Enemy
Years ago and for years he was bullied, tortured, beaten, scorned, and emotionally and physically and sexually abused.
But forget that. He meets his enemy again today. Three days straight his enemy has come to his front door and knocked, knocked, knocked. Once he knocked on the side of the house, another time he knocked on the kitchen window, and then, finally, the front door while the dogs tried to kill him with barking.
On the fourth day, he went outside and motioned the enemy onto the porch. He told his abuser why he didn’t want to see him, why he wouldn’t answer the door, why, even now, this second, he could barely stand speaking to him. So that’s why I want you to leave, he said. The enemy executed a perfect open hand palm strike, connecting exactly where his hand met his wrist.
In this way, nothing changed. Nothing improved. It had all stayed the same. His family gathered him up from the porch and comforted him inside and onto the couch.
Opening his eyes, he wished he’d never seen the enemy. If he had never waved the enemy onto the porch, he wouldn’t be swaying to get up while his wife held him by the elbow, a feeble half-man, a wooden cowboy busted apart. Years ago and for years there were plans for revenge. There never will be.
The Way She Escaped
Alto clouds
left welts in the sky while
the woman sprinted through the yard.
She heard it clearly,
the sky breaking apart, hemorrhaging.
Adrenaline hammered until finally there was rain.

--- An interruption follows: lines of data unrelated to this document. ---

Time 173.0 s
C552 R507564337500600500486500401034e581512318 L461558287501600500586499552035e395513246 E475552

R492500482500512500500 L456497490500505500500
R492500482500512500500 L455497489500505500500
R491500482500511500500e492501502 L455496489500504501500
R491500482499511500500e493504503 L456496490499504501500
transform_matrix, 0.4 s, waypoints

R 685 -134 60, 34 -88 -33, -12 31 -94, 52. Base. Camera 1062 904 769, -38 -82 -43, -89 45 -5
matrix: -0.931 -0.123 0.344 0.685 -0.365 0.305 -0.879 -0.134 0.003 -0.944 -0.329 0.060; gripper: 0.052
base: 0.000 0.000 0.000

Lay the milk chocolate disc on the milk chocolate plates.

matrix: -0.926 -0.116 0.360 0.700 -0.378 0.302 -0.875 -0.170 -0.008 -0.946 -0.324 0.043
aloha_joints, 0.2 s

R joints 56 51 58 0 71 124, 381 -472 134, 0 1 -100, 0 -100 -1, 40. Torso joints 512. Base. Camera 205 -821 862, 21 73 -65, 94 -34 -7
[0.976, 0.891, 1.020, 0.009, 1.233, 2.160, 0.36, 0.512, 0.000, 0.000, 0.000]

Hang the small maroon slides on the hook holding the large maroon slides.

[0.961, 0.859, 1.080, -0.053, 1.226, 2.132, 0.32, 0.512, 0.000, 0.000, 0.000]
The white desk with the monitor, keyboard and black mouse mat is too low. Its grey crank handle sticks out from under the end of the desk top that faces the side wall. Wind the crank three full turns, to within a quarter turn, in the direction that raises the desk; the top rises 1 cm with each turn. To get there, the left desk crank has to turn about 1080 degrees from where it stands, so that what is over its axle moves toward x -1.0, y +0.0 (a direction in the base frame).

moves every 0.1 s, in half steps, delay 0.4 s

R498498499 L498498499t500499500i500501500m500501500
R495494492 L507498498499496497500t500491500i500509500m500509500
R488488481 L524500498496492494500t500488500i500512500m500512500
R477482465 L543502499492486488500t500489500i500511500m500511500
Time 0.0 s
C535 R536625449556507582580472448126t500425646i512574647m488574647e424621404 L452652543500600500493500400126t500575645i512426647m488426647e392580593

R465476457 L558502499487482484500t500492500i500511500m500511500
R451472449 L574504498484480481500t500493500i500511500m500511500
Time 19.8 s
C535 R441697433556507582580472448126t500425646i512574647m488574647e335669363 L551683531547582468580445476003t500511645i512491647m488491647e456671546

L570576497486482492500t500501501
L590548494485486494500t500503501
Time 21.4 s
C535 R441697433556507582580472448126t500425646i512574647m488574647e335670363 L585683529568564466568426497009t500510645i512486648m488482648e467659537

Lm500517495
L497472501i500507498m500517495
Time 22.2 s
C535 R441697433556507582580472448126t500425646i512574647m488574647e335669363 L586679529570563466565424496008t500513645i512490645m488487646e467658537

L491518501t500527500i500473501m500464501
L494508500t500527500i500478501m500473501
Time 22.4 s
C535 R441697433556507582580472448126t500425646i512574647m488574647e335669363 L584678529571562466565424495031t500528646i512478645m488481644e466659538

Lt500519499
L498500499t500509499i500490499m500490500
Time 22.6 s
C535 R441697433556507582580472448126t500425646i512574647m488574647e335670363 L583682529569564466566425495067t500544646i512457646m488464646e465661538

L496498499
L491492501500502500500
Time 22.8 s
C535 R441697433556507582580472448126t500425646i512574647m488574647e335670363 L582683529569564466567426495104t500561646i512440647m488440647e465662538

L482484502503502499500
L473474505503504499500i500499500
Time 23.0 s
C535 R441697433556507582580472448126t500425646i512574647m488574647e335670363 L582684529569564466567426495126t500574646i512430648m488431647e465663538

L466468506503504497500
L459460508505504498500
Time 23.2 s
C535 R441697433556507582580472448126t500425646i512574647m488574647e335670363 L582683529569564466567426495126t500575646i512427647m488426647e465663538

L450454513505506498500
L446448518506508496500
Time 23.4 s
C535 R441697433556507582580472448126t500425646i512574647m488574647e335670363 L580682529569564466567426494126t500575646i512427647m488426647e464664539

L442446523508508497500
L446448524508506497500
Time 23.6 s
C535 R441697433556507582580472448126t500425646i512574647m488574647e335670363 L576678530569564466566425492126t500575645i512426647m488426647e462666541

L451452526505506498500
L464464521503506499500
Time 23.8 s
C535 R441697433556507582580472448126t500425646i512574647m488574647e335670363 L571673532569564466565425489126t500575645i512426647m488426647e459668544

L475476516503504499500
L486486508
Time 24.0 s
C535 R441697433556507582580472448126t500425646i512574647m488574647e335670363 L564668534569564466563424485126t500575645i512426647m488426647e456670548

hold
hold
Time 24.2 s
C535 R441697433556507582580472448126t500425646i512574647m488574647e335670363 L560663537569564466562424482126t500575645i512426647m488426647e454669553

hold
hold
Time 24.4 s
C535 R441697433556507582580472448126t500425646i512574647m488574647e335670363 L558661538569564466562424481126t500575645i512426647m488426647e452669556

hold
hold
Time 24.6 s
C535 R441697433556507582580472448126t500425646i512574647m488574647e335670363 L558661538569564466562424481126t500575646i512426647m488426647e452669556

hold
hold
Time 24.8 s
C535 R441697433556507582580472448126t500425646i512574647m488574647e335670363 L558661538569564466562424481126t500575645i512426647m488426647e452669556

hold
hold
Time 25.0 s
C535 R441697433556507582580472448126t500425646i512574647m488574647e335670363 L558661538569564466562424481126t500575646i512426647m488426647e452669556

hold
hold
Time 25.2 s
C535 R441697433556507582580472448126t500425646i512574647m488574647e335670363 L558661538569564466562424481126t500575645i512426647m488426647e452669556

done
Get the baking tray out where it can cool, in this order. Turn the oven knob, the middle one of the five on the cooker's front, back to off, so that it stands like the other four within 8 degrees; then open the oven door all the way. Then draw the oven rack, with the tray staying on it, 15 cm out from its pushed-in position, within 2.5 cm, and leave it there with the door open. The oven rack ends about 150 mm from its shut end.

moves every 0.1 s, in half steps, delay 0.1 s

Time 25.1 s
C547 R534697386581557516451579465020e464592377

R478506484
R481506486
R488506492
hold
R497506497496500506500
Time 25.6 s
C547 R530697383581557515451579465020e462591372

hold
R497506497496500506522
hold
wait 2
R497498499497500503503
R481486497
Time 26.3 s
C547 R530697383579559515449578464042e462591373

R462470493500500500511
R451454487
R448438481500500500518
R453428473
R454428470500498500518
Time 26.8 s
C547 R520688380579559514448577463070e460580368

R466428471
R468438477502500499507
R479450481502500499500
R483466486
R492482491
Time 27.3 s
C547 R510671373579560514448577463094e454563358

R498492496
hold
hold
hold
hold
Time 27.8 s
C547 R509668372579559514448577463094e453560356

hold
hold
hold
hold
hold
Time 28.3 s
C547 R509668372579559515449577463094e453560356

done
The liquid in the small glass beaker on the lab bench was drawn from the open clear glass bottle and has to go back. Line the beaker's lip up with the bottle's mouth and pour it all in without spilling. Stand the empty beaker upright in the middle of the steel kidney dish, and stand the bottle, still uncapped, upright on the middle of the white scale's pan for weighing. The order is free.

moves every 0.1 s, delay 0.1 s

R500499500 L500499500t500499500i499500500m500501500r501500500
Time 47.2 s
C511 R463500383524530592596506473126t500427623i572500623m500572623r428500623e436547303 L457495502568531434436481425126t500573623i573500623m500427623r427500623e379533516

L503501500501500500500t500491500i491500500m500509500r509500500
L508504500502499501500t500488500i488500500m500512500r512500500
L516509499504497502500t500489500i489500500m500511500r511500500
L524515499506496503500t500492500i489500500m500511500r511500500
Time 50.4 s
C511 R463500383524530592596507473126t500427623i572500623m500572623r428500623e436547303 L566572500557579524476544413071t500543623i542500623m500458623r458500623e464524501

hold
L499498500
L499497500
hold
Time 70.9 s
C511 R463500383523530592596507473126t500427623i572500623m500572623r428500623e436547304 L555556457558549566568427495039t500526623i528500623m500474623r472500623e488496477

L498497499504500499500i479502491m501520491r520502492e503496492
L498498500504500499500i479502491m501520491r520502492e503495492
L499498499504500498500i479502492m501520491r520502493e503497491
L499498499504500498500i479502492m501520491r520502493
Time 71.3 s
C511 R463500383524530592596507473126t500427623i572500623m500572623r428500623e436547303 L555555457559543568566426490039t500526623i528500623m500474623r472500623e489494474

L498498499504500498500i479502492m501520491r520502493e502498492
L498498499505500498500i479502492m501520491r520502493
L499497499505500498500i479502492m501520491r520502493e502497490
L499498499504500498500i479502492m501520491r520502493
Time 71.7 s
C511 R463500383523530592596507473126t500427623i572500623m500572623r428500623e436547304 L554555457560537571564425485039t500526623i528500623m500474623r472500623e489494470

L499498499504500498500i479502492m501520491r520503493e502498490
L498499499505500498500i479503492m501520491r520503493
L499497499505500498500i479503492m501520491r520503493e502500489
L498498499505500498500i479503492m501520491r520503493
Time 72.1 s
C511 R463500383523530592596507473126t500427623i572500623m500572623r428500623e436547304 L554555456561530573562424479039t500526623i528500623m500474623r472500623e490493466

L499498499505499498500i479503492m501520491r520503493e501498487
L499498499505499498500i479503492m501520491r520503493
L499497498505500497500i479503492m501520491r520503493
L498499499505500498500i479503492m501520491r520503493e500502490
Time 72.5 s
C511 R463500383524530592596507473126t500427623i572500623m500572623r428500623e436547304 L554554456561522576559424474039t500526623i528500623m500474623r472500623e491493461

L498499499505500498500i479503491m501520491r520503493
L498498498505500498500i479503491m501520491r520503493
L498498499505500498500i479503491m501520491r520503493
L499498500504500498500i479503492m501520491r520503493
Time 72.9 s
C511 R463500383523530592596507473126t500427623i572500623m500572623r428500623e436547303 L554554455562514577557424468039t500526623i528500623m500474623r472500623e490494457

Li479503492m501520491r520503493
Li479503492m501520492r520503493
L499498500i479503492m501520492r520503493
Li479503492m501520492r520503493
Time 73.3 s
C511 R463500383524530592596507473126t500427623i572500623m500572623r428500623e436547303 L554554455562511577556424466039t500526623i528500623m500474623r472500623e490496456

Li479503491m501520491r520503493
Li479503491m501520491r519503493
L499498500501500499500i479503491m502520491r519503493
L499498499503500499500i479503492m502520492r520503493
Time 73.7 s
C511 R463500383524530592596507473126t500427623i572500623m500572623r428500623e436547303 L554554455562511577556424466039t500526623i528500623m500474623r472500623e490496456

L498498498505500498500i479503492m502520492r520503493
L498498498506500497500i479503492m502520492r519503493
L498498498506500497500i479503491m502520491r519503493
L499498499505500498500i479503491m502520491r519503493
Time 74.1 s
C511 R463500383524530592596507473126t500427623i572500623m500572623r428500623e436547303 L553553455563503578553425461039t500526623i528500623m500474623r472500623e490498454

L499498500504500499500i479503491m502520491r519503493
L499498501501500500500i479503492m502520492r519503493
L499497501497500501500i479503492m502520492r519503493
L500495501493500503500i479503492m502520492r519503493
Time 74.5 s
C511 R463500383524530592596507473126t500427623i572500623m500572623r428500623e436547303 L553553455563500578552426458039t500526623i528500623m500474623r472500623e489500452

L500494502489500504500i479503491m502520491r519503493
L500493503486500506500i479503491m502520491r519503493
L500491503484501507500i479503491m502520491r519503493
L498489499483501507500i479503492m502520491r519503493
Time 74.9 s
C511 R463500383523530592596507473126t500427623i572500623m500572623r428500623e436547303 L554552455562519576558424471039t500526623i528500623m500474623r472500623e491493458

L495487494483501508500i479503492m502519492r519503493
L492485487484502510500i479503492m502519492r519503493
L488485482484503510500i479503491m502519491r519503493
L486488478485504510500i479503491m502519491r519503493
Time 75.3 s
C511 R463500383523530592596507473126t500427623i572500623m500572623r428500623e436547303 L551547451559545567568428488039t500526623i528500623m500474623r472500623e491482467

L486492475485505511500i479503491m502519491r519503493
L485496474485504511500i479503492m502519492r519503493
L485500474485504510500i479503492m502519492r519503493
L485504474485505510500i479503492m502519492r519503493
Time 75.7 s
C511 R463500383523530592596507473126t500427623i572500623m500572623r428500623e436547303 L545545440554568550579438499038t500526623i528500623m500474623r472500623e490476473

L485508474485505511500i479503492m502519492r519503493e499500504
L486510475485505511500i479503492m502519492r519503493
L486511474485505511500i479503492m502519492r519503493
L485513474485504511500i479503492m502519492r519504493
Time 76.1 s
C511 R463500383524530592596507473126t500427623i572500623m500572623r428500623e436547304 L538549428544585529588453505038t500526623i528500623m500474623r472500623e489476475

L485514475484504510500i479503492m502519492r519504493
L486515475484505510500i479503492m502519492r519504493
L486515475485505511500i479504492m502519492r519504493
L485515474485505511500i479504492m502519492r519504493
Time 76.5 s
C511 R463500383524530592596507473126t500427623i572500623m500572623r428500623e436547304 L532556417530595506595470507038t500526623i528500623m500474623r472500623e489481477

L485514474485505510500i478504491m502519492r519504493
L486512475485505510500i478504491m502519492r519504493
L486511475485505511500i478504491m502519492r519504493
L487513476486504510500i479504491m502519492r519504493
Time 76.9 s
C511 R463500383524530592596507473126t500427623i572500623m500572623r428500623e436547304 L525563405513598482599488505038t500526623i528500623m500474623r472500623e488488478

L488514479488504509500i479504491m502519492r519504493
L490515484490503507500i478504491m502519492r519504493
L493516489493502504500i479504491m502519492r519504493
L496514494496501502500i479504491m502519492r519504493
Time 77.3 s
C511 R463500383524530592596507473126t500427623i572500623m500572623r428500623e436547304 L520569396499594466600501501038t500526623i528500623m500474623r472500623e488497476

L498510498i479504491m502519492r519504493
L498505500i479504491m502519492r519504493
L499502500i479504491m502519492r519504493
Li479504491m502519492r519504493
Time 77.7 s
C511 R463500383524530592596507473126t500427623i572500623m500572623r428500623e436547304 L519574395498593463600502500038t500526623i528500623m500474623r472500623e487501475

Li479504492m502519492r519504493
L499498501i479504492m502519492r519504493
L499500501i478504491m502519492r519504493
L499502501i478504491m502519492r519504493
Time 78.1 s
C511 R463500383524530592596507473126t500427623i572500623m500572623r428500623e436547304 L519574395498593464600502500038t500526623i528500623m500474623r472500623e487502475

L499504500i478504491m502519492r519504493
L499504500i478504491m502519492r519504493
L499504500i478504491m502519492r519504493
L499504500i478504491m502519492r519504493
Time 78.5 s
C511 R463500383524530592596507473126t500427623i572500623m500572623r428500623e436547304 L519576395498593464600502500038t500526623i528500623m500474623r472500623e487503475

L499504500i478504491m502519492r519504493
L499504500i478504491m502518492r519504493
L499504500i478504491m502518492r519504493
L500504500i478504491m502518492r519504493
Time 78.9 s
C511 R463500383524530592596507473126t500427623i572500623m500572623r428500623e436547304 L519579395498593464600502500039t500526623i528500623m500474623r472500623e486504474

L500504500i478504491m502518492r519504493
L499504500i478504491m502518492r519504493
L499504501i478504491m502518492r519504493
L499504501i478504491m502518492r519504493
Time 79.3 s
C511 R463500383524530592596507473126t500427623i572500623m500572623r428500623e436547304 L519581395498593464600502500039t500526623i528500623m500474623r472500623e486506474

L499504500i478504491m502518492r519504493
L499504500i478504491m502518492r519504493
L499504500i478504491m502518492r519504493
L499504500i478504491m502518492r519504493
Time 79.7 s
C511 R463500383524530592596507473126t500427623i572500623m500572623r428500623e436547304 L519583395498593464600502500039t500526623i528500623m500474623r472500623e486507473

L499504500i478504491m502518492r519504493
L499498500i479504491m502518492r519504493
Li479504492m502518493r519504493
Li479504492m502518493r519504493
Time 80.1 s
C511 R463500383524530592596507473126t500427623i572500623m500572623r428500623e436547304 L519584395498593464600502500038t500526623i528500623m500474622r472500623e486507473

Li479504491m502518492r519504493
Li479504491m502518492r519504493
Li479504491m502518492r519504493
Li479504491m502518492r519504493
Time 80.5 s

She pulled in a long swell of air
and imagined floating in a headwind
for miles and miles as the crow flies.
Grass blades cut
howling mouths across her ankles.
After a Period of Heavy Rains and Thaw
They all knew of him at least, but none would say they knew him. Coming to the funeral the night after was expected, even if you only ever saw him driving early in the morning, driving too fast and too loose. It was so obvious he was driving too fast and too loose. That fork of the river was a brown, powerful gush. There were twenty-seven funerals in all. The driver and the children. And one for all of them at the high school. For several days leading up to the morning when the bus hit a tow truck and slid down the embankment, heavy rains and a fast thawing of snow developed flood-stage waters. A young man with the radio station stood for hours on the bank of the river. Later he bought the station and became CEO of a hospital. He will talk about the bus accident a lot, mention how he was there on the bank radioing details live to broadcast. The tow truck driver didn’t attend any of the funerals. He talked about the bus accident a lot, saying sorry so sorry to anybody who would listen. He gave Howard Tillman his tow truck and then jumped off the Weston Bridge. For several days leading up to his suicide, the families barely tried to keep from saying it should be you. They came at him overflowing from sediment to high water mark.
A Bad Wreck
Even the memory of the accident was likely planted, a mental health counselor told me later. It was a bad wreck. Cue the sustained massive head injuries. I met a kind woman with dark eyes and a lonesome smile. She always said she knew my past in her heart. Not remembering my life before her and the children mattered less and less over the years. The word planted, the confusing word planted, wedged its way into my room of ghosts. And then it began.